American and Southwest Airlines have been refusing to allow Cubans on board flights if they've been blacklisted by the government in Havana.

How U.S. Airlines Are Doing Cuba's Dirty Work On American Soil

Boarding a plane in Camaguey, Cuba

Santiago Villa

On Sunday, American Airlines refused to let Cuban writer Carlos Manuel Álvarez board a Miami flight bound for Havana. It was at least the third time this year that a U.S. airline refused to let Cubans on board to return to their homeland after Havana circulated a government "blacklist" of critics of the regime.
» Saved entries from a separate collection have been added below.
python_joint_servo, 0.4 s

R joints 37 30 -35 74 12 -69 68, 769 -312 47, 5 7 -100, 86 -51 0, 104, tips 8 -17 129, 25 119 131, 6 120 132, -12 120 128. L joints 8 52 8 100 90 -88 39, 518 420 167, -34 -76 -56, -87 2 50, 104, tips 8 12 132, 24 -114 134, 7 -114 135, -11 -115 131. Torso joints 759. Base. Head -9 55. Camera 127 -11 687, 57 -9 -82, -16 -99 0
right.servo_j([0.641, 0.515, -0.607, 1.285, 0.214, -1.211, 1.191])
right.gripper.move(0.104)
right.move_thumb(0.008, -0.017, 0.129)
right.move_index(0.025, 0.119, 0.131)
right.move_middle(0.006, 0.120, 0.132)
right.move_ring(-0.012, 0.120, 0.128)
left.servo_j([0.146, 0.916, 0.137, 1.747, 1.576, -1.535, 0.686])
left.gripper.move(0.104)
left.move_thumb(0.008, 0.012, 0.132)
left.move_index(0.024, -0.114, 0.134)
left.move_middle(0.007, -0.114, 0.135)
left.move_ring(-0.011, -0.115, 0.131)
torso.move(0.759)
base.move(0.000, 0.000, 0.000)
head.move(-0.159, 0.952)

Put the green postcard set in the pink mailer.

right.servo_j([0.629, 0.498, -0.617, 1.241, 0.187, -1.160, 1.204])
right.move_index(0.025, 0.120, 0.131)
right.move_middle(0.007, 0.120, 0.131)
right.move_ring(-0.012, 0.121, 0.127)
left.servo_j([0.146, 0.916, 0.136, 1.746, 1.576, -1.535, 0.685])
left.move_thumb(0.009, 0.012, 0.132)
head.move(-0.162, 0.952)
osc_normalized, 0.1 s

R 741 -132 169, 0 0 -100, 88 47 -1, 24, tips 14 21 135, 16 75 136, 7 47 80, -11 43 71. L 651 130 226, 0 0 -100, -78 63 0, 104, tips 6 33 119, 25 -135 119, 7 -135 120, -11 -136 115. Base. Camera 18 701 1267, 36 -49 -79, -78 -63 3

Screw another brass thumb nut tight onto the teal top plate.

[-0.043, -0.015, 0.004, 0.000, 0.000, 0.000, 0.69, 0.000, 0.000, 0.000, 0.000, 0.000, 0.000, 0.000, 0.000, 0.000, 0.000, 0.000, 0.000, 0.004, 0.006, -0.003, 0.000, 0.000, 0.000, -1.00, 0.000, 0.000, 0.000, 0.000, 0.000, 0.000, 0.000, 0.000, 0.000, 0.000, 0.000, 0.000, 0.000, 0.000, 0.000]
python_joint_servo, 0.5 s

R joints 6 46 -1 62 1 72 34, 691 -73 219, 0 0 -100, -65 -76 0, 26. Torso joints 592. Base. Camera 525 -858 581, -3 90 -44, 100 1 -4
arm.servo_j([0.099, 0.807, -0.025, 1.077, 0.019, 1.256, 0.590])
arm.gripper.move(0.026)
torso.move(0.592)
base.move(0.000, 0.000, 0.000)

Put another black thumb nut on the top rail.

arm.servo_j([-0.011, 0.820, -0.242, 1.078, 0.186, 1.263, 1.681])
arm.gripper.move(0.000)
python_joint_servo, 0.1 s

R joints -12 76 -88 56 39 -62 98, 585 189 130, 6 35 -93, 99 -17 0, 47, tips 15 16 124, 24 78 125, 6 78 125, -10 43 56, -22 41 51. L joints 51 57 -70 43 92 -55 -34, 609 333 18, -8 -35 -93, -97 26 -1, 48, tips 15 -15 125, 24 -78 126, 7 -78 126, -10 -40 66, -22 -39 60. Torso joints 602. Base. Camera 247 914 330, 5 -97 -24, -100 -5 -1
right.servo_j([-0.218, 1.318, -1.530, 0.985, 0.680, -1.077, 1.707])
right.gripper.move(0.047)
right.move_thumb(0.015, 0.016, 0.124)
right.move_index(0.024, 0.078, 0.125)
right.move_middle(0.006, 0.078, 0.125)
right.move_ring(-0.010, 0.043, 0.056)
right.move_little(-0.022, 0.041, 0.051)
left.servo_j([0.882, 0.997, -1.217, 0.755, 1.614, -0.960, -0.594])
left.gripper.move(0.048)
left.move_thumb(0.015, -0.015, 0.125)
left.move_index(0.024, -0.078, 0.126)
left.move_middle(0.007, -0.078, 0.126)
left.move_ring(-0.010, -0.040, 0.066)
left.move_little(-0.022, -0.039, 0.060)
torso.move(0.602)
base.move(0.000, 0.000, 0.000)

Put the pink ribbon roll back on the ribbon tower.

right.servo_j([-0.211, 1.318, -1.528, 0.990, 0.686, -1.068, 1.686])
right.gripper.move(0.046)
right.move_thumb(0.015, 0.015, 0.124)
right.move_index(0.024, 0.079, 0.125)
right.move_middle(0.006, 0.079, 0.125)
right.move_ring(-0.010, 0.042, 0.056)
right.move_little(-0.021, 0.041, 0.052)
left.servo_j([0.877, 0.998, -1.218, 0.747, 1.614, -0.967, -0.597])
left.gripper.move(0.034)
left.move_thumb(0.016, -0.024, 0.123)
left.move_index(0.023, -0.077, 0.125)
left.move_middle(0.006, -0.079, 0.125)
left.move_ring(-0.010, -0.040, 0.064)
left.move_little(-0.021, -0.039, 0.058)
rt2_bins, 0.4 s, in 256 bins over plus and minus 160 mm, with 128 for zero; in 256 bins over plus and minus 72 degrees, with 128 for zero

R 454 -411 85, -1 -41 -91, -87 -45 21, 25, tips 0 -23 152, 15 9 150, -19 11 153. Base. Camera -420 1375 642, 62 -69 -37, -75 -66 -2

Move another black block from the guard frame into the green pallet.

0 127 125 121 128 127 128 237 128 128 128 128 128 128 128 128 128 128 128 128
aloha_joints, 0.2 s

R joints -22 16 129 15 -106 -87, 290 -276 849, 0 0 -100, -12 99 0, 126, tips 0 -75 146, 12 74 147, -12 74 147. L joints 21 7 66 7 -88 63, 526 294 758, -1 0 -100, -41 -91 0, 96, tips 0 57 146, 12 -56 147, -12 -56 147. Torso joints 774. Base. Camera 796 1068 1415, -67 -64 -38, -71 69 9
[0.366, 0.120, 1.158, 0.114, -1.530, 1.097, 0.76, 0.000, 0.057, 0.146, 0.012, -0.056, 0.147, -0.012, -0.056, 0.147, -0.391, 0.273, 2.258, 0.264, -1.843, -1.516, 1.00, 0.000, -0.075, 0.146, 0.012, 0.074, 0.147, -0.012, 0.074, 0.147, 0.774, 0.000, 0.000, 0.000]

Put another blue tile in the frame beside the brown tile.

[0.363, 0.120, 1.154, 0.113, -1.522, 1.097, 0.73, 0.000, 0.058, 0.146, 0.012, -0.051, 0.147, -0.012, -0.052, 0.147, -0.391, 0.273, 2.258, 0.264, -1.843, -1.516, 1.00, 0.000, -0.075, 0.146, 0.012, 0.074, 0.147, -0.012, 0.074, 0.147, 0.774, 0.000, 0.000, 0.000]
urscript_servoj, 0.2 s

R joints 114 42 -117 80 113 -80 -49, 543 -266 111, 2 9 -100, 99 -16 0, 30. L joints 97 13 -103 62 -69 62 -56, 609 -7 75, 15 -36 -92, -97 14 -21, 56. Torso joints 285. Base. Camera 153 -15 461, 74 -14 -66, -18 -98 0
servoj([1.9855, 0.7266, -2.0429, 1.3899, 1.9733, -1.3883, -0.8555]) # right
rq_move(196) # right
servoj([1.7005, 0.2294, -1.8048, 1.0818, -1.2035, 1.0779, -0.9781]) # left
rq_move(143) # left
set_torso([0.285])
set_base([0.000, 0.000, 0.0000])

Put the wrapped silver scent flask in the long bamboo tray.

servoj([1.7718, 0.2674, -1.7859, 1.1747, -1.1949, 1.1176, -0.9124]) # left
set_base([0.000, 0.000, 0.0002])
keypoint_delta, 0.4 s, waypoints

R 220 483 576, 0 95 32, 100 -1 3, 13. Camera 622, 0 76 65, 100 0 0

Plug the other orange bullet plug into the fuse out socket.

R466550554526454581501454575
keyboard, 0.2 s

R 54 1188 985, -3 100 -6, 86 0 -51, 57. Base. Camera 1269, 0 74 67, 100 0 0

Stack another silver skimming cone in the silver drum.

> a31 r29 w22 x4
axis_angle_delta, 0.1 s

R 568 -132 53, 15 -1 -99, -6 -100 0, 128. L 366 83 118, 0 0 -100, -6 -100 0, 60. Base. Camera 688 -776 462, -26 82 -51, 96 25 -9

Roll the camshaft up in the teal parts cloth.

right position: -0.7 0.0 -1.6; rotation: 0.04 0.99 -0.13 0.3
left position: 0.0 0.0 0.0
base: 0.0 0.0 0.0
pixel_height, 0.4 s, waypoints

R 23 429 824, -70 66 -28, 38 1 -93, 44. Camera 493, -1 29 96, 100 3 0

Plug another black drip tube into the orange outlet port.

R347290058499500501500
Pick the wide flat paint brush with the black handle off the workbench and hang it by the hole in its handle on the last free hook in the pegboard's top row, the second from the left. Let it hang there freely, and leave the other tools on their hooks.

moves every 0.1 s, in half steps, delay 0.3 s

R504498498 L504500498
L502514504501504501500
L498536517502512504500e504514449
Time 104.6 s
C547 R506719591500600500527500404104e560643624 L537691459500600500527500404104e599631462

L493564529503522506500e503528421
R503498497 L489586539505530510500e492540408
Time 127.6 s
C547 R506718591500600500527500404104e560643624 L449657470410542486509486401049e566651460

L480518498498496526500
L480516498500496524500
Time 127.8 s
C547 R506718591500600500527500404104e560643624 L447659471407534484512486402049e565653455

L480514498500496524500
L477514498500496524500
Clearly undemocratic and possibly illegal under U.S. law, the airlines want to make sure to cash in on a lucrative travel route, writes Colombian journalist Santiago Villa:

-OpEd-

Imagine for a moment that you left your home country years ago because you couldn't properly pursue your chosen career there. It wasn't easy, of course: Your profession is not just singularly demanding, but even at the top of the game you might not be assured a stable or sufficient income, and you've had to take on second jobs, working in bars and restaurants.

This chosen vocation is that of a writer or journalist, or perhaps an artist, which has kept you tied to your homeland, often the subject of your work, even if you don't live there anymore.

Since leaving, you've been back home several times, though not so much for work. Because if you did, you would be followed in cars and receive phone calls to let you know you are being watched.